Heads-up that this causes crashes during static initialization in one binary in the chrome/win build, https://bugs.chromium.org/p/chromium/issues/detail?id=913423 I don't have a reduced repro yet, but my feeling so far is that this will be a compiler bug, not a code bug. (Nothing to do here yet until I have a repro.)

nikic reopened this revision.Dec 13 2018, 3:27 AM

Reopening, as this was reverted by rL349002, with a reduced test case showing miscompilation at http://lists.llvm.org/pipermail/llvm-commits/Week-of-Mon-20181210/610520.html.

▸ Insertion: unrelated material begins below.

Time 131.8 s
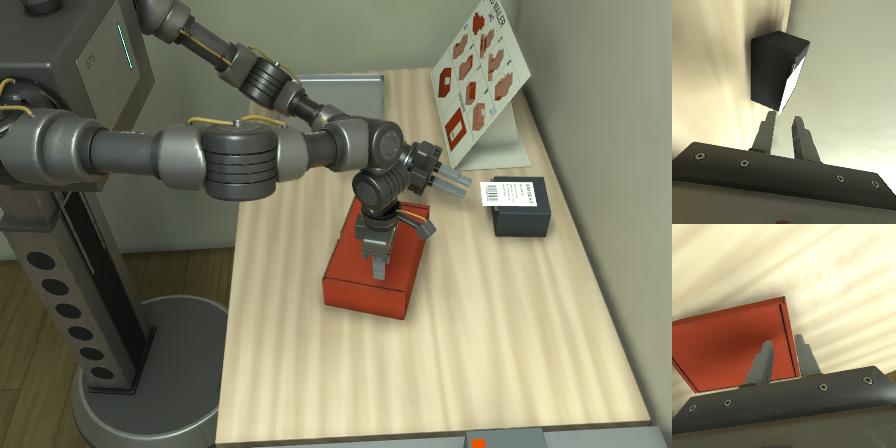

This revision is now accepted and ready to land.Dec 13 2018, 3:27 AM
nikic planned changes to this revision.Dec 13 2018, 4:27 AM
nikic updated this revision to Diff 178076.Dec 13 2018, 9:00 AM
nikic edited the summary of this revision. (Show Details)

Fix memory dependence query. We need to query at the location of the memset, but with the size of the memcpy. Otherwise we miss possible writes in the region between the end of the memset and the end of the memcpy. Ideally we'd only query for locations in that region, but as there is no easy way to do so we just use the whole memcpy source region.

Add additional tests which have writes prior to the memset, either in the memset region (legal to optimize, but we currently don't), as well as after the memset region, or overlapping both (not legal to optimize).

This revision is now accepted and ready to land.Dec 13 2018, 9:00 AM
nikic updated this revision to Diff 178078.Dec 13 2018, 9:02 AM

Fix typos in comment.

LGTM. Sorry, I should have considered the dependency check a little more carefully the first time around.

This revision was automatically updated to reflect the committed changes.